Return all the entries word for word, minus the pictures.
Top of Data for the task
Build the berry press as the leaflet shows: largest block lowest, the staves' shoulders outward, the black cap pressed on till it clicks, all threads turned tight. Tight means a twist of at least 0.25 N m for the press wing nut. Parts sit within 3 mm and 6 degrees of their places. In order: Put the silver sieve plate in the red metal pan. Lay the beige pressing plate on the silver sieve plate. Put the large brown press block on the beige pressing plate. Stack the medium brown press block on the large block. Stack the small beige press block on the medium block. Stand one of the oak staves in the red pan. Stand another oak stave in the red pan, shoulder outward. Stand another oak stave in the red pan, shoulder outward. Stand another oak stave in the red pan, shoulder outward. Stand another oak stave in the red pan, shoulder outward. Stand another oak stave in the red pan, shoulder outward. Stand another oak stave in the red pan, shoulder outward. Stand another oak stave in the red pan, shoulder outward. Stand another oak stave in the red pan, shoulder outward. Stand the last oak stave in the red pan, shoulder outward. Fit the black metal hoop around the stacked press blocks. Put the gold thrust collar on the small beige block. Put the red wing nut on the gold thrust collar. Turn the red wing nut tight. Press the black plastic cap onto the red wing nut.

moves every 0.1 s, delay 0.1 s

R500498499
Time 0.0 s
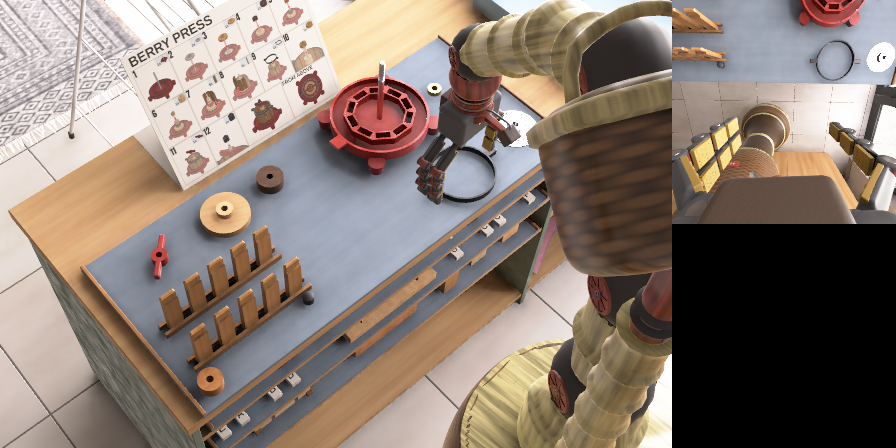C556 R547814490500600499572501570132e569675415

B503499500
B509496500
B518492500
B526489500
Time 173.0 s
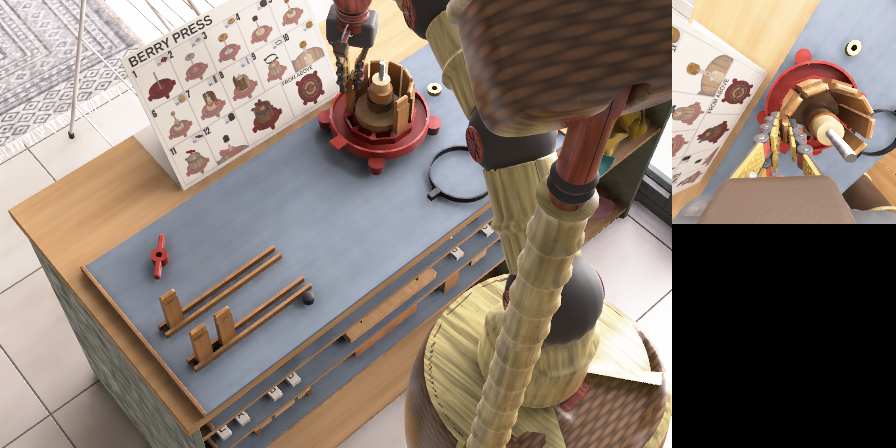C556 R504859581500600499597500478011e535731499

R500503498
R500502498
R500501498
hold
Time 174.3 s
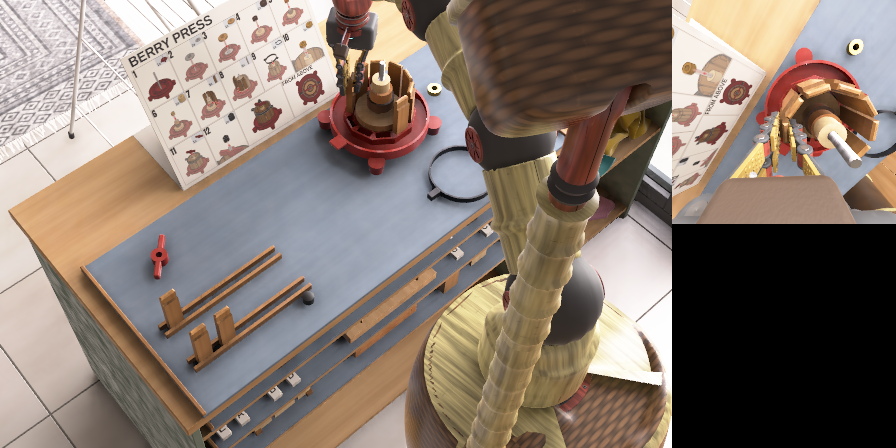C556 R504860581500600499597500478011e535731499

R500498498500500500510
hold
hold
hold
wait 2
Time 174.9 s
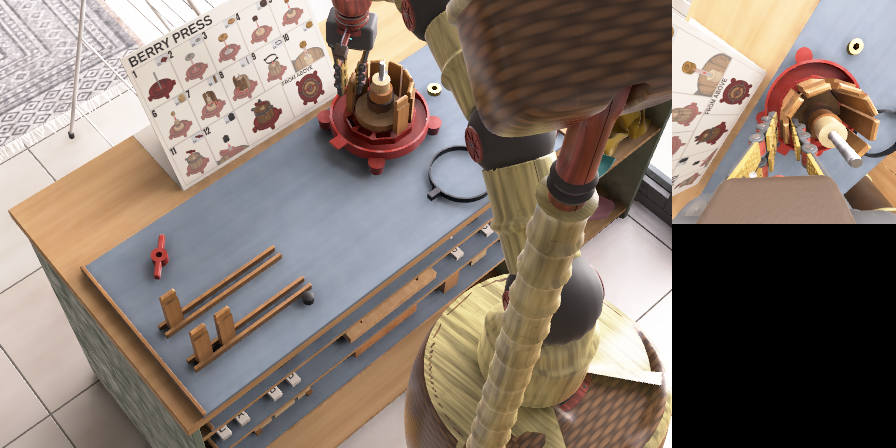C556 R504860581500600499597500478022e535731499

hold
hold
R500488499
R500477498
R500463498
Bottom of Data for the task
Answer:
Build the berry press as the leaflet shows: largest block lowest, the staves' shoulders outward, the black cap pressed on till it clicks, all threads turned tight. Tight means a twist of at least 0.25 N m for the press wing nut. Parts sit within 3 mm and 6 degrees of their places. In order: Put the silver sieve plate in the red metal pan. Lay the beige pressing plate on the silver sieve plate. Put the large brown press block on the beige pressing plate. Stack the medium brown press block on the large block. Stack the small beige press block on the medium block. Stand one of the oak staves in the red pan. Stand another oak stave in the red pan, shoulder outward. Stand another oak stave in the red pan, shoulder outward. Stand another oak stave in the red pan, shoulder outward. Stand another oak stave in the red pan, shoulder outward. Stand another oak stave in the red pan, shoulder outward. Stand another oak stave in the red pan, shoulder outward. Stand another oak stave in the red pan, shoulder outward. Stand another oak stave in the red pan, shoulder outward. Stand the last oak stave in the red pan, shoulder outward. Fit the black metal hoop around the stacked press blocks. Put the gold thrust collar on the small beige block. Put the red wing nut on the gold thrust collar. Turn the red wing nut tight. Press the black plastic cap onto the red wing nut.

moves every 0.1 s, delay 0.1 s

R500498499
Time 0.0 s
C556 R547814490500600499572501570132e569675415

B503499500
B509496500
B518492500
B526489500
Time 173.0 s
C556 R504859581500600499597500478011e535731499

R500503498
R500502498
R500501498
hold
Time 174.3 s
C556 R504860581500600499597500478011e535731499

R500498498500500500510
hold
hold
hold
wait 2
Time 174.9 s
C556 R504860581500600499597500478022e535731499

hold
hold
R500488499
R500477498
R500463498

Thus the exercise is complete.